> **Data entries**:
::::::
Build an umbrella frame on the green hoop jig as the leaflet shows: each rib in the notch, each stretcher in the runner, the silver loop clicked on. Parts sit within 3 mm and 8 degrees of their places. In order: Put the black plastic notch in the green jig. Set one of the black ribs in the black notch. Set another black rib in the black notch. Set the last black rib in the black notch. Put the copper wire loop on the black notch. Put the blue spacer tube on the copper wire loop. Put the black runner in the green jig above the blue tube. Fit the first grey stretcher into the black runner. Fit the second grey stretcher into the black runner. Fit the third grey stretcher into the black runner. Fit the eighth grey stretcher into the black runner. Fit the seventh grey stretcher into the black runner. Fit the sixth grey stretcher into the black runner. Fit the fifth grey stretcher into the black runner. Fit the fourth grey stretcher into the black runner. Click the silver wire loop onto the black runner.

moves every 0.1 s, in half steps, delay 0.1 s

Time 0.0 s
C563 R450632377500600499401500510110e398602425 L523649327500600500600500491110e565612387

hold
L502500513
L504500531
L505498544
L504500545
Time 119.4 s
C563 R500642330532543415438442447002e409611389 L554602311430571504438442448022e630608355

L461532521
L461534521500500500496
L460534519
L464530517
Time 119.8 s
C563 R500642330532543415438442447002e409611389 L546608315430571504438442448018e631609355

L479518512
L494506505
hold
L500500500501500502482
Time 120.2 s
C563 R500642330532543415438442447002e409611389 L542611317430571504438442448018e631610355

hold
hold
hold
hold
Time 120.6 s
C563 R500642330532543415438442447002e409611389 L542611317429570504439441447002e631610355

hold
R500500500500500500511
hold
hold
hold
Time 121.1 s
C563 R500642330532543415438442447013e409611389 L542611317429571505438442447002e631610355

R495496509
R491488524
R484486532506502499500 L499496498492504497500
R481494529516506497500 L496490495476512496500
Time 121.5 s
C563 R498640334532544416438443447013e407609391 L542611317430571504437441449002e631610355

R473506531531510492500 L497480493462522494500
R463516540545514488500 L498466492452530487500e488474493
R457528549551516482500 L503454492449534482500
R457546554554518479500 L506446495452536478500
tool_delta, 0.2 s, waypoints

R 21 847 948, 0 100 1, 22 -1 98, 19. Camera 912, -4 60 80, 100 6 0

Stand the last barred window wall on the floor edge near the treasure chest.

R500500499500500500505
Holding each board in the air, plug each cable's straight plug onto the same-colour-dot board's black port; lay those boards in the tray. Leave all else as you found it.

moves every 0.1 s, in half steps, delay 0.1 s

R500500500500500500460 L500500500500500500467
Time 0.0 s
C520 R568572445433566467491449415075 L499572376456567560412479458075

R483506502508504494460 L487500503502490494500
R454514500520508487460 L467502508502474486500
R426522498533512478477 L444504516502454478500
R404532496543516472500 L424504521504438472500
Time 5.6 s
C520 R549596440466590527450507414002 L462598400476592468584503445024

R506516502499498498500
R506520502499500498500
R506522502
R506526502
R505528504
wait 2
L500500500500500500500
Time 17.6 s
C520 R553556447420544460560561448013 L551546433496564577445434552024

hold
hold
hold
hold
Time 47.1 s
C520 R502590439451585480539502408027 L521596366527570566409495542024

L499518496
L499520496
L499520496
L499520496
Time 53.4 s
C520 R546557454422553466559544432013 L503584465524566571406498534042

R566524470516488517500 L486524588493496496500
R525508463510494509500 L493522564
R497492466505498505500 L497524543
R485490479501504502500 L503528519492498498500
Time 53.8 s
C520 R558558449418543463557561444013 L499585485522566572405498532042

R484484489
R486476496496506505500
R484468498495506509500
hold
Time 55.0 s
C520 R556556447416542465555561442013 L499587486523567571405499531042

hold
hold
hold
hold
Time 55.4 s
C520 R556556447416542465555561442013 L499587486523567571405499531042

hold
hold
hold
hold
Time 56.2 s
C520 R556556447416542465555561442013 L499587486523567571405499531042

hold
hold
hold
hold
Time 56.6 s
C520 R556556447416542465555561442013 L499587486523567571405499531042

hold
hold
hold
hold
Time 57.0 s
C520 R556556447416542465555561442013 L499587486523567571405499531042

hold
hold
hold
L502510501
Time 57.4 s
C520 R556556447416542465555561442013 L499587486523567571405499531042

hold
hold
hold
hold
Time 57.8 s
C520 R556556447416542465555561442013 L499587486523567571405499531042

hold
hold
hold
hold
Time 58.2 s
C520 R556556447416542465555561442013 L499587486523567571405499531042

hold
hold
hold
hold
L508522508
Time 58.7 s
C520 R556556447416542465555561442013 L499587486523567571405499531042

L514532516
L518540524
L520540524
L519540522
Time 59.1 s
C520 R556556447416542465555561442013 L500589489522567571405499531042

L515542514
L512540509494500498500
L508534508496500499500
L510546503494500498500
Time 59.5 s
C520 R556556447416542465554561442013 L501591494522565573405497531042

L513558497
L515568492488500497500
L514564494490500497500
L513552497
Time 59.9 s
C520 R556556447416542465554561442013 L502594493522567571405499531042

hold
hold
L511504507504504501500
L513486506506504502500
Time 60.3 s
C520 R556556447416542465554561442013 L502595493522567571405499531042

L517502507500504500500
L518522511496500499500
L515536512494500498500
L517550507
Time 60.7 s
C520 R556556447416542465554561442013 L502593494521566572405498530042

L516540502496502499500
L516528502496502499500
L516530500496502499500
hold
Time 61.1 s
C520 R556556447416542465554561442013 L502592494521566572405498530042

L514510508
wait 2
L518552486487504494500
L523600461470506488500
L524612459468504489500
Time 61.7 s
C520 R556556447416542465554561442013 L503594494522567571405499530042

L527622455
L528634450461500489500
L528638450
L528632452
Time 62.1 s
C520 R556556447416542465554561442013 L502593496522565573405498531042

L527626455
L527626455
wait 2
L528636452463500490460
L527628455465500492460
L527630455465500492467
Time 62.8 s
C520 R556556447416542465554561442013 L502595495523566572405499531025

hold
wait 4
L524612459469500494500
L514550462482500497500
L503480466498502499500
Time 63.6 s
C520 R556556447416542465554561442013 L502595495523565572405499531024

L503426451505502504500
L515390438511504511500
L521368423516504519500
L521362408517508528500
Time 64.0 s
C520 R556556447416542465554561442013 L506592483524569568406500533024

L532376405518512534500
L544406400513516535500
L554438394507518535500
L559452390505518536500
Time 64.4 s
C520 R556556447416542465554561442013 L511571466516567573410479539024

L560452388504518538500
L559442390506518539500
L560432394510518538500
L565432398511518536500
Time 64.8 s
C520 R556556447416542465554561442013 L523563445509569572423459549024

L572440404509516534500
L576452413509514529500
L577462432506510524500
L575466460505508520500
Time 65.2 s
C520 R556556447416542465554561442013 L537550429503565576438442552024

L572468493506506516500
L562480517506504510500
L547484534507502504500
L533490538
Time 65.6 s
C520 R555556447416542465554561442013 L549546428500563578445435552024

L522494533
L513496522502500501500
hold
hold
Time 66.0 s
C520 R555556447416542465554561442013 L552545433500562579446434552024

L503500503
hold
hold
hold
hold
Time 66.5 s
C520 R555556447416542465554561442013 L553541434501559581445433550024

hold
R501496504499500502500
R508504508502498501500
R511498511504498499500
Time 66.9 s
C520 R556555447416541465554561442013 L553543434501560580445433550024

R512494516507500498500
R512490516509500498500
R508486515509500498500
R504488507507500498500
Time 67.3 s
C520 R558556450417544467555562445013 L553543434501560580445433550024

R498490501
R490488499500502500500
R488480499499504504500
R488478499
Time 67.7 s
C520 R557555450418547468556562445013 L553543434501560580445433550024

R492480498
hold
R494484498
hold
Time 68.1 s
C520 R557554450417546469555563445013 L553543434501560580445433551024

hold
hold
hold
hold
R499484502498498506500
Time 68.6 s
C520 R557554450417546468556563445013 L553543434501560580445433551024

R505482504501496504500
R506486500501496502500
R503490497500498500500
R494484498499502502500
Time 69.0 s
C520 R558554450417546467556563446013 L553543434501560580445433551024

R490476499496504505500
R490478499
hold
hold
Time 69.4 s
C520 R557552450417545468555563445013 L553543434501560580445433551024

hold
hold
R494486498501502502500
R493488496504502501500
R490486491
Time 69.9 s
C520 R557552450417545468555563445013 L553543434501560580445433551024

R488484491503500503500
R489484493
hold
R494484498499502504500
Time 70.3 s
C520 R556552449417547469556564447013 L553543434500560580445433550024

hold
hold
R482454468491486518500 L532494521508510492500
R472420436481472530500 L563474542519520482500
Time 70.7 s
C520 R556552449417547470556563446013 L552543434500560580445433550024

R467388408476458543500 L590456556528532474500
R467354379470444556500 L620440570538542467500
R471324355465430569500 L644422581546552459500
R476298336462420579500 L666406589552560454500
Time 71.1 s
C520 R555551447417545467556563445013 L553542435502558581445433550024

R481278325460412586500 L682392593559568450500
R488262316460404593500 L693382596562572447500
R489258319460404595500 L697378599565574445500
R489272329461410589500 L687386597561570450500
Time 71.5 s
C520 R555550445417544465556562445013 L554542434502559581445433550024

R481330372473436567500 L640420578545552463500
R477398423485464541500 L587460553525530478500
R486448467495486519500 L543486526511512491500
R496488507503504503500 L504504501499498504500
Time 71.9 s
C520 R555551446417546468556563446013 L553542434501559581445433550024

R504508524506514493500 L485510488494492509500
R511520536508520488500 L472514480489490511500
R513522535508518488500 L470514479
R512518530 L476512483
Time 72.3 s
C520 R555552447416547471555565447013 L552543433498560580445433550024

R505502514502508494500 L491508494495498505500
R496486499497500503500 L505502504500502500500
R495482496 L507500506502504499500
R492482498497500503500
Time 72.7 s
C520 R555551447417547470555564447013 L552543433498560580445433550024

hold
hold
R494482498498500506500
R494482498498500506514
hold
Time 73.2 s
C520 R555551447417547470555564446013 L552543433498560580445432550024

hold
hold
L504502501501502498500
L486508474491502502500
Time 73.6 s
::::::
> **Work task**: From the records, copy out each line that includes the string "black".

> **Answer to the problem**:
Build an umbrella frame on the green hoop jig as the leaflet shows: each rib in the notch, each stretcher in the runner, the silver loop clicked on. Parts sit within 3 mm and 8 degrees of their places. In order: Put the black plastic notch in the green jig. Set one of the black ribs in the black notch. Set another black rib in the black notch. Set the last black rib in the black notch. Put the copper wire loop on the black notch. Put the blue spacer tube on the copper wire loop. Put the black runner in the green jig above the blue tube. Fit the first grey stretcher into the black runner. Fit the second grey stretcher into the black runner. Fit the third grey stretcher into the black runner. Fit the eighth grey stretcher into the black runner. Fit the seventh grey stretcher into the black runner. Fit the sixth grey stretcher into the black runner. Fit the fifth grey stretcher into the black runner. Fit the fourth grey stretcher into the black runner. Click the silver wire loop onto the black runner.
Holding each board in the air, plug each cable's straight plug onto the same-colour-dot board's black port; lay those boards in the tray. Leave all else as you found it.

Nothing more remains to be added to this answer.